Proposition A was aimed at improving public transport, reducing pollution, and spiking Proposition H in case both measures passed. I don’t have great faith that A will improve transportation a great deal, but any improvement is something.

Proposition H was to mandate a certain number of parking spaces per building. It would have increased the number of parking spaces in the city, which sounds good at first, but which would likely do nothing but increase traffic. The way to make parking better is to have better public transport so that it’s a viable alternative to driving, not to force the use of more space for parking. (Measures like that are apparently partly responsible for the deaths of old-town-style main streets in the US—not necessarily an issue in San Francisco, but something to keep in mind.)

The mayoral election was the first big test of San Francisco’s “instant runoff” system, a kind of simplified version of what’s used in Ireland, where you assign first-, second-, and third-preference votes to candidates. As such, it was hardly a good test, as there was no chance of anyone beating Gavin Newsom. Newsom has coasted on his attempt to legalize gay marriage in the city, on his somewhat slick demeanor, and on the fact the the Democratic Party machine and the press both support him (which should make everyone deeply suspicious of him but doesn’t seem to).
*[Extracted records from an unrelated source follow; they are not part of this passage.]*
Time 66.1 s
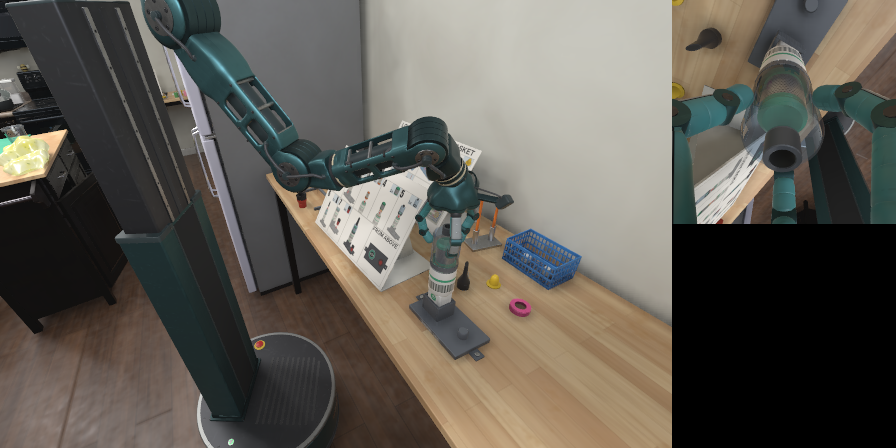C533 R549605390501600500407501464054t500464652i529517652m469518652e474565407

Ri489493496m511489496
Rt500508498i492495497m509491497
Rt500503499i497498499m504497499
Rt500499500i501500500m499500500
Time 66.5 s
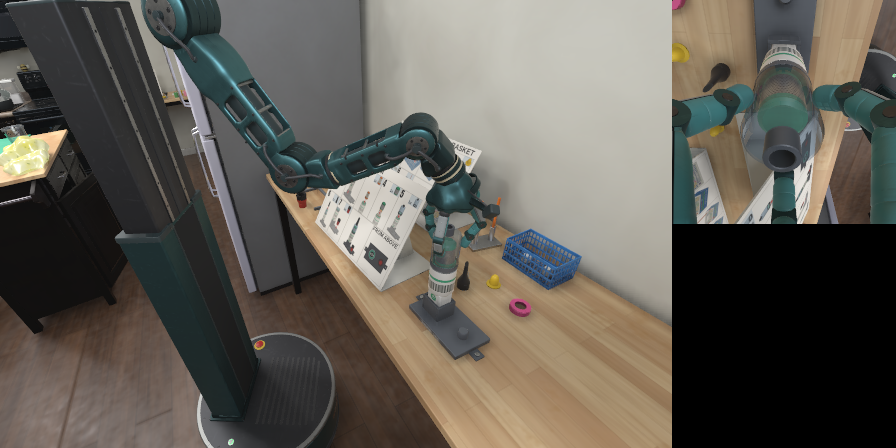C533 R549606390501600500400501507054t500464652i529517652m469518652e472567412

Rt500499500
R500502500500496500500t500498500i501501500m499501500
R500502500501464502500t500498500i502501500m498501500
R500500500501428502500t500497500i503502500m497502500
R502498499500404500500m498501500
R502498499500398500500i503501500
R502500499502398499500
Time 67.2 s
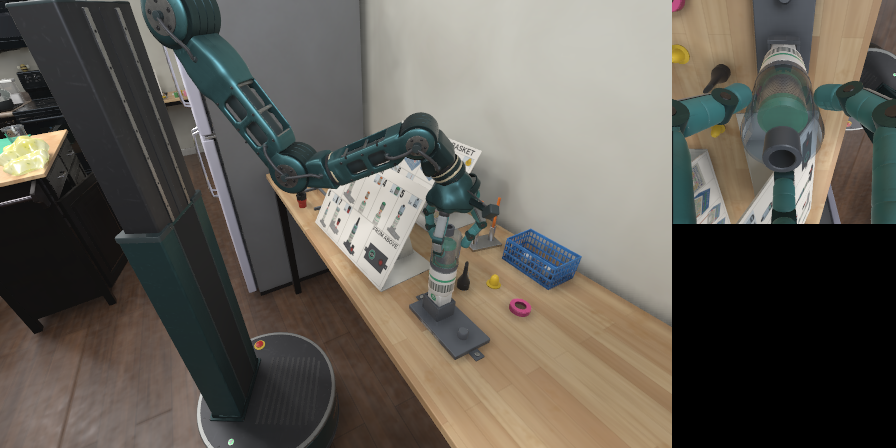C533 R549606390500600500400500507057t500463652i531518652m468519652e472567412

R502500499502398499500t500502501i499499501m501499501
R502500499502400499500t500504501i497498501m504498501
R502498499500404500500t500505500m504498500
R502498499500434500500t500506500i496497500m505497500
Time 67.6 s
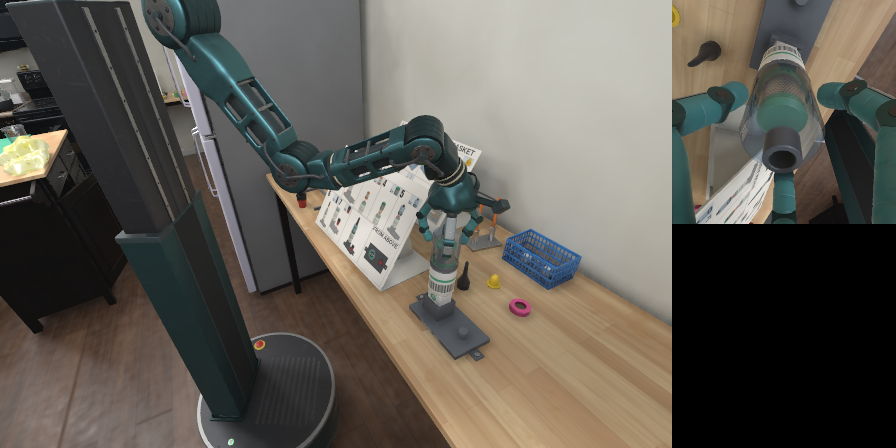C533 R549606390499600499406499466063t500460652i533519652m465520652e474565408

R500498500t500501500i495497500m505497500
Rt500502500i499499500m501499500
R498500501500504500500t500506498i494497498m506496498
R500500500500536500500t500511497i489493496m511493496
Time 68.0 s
I voted first for Quintin Mecke, second of course for Chicken John Rinaldi, and third for Ahimsa Sumchai. I’ll be curious to see where Newsom goes after the mayoralty, but I doubt I’ll be supporting him.

I voted for Proposition E, requiring the Mayor to appear monthly at a Board of Supervisors meeting, because it seemed totally ridiculous to me that a mayor wouldn’t even bother to show up; against Proposition G because I don’t think the city needs to spend money for horses in Golden Gate Park; against Proposition J because it stipulated working with a private company for city-wide wireless and I’m not at all convinced that’s a great use of city money; for Proposition K because limiting advertising space in the city is clearly a good thing.

Not the most interesting of elections, particularly given that Newsom was always going to win in a massive landslide, but defeating Proposition H was important, and it looks like that’s happened.